Разумеется, значение таких жестов учтивости определяется исключи­тельно соглашением между передатчиком и приемником в одной и той же системе связи. Между культурами, в которых эти соглашения различ­ны, неизбежны недоразумения.

Совершенно правильно и закономерно, что мы считаем «хорошими» те обычаи, которым научили нас родители; что мы свято храним социа­льные ритуалы, переданные нам традицией нашей культуры. Но мы должны употреблять всю силу своего ответственного разума, чтобы не поддаваться нашей естественной склонности относиться к социальным нормам и ритуалам других культур как к неполноценным. Темная сторона псевдовидообразования состоит в том, что оно подвергает нас опасности не считать людьми представителей других псевдовидов. Оче­видно, именно это происходит у многих первобытных племен, в языках которых название собственного племени синонимично слову «человек». Когда они съедают убитых воинов враждебного племени, то с их точки зрения это вовсе не людоедство. Моральный вывод из естественной истории псевдовидообразования состоит в том, что мы должны научить­ся терпимости к другим культурам, должны отбросить свою культурную или национальную спесь и уяснить себе, что социальные нормы и риту­алы других культур, которым их представители хранят такую же вер­ность, как мы своим, с таким же правом могут уважаться и считаться священными. Без терпимости, вытекающей из этого осознания, человеку слишком легко увидеть воплощение зла в том, что для его соседа является наивысшей святыней. Именно нерушимость социальных норм и ритуалов, в которой состоит их величайшая ценность, может привести к самой ужасной из войн, к религиозной войне, — и именно она угрожает нам сегодня!

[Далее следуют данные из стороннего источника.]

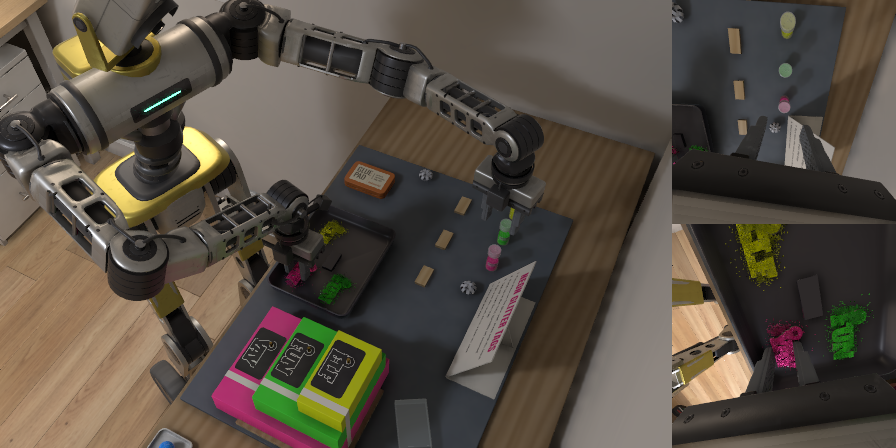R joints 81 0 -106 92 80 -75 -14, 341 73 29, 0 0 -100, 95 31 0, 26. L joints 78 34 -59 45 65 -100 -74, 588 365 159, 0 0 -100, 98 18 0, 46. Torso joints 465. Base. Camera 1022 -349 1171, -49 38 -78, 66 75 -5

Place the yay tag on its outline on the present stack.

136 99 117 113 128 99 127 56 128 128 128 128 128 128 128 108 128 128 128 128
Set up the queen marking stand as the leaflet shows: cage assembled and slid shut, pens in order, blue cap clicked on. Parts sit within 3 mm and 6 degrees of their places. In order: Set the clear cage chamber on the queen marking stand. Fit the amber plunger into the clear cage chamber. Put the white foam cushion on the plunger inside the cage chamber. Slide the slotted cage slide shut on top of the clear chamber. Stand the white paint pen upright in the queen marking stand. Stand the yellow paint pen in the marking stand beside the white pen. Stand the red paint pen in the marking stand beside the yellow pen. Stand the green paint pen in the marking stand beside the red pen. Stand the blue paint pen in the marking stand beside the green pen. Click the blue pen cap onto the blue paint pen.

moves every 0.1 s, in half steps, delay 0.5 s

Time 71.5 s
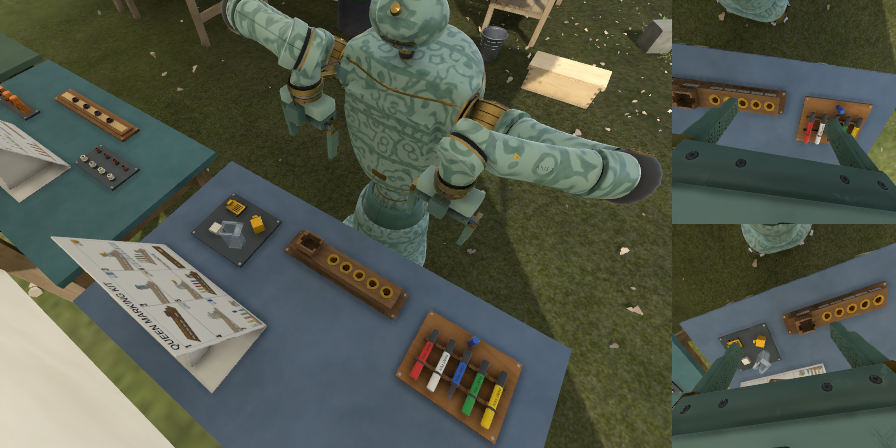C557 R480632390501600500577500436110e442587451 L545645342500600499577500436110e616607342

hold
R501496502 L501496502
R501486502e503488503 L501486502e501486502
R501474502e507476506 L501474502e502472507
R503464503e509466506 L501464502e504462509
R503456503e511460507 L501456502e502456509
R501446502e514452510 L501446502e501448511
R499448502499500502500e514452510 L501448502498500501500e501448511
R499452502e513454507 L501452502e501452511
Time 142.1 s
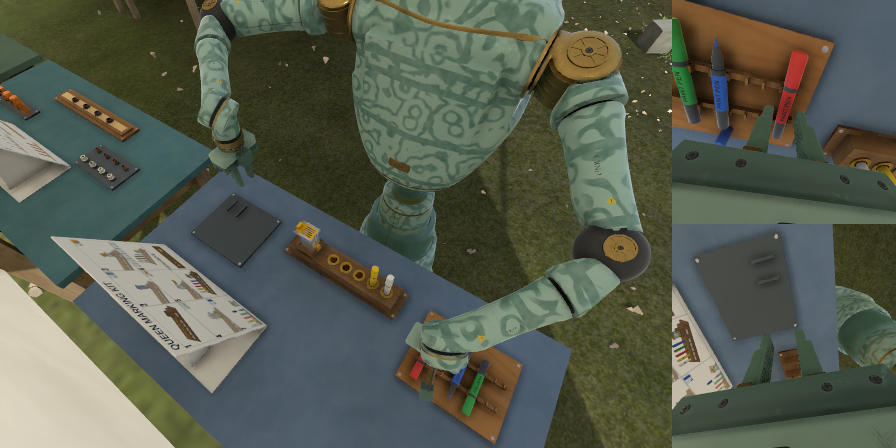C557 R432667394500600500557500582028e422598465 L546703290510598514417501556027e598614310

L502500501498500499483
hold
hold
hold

Здесь снова возникает опасность, что меня неверно поймут, как это часто бывает, когда я обсуждаю человеческое поведение с точки зрения естествознания. Я в самом деле сказал, что человеческая верность всем традиционным обычаям обусловлена попросту привычкой и животным страхом ее нарушить. Далее я подчеркнул тот факт, что все человеческие ритуалы возникли естественным путем, в значительной степени анало­гичным эволюции социальных инстинктов у животных и у человека. И я даже четко объяснил, что все, что человек по традиции чтит и считает священным, не является абсолютной этической нормой, а ос­вящено лишь в рамках определенной культуры. Но все это никоим образом не означает отрицания ценности и необходимости той твердой верности, с которой порядочный человек хранит унаследованные обычаи своей культуры.

Так не будем же глумиться над сидящим в человеке живот­ным-рутинером, которое возвышало свои привычки до ритуала и дер­жится за него с упорством, достойным, казалось бы, лучшего примене­ния: немного есть на свете вещей более достойных! Если бы привычное не закреплялось и не становилось самостоятельным, как описано выше, если бы оно не возвышалось до священной самоцели, не было бы ни достоверного сообщения, ни надежного взаимопонимания, ни верности, ни закона.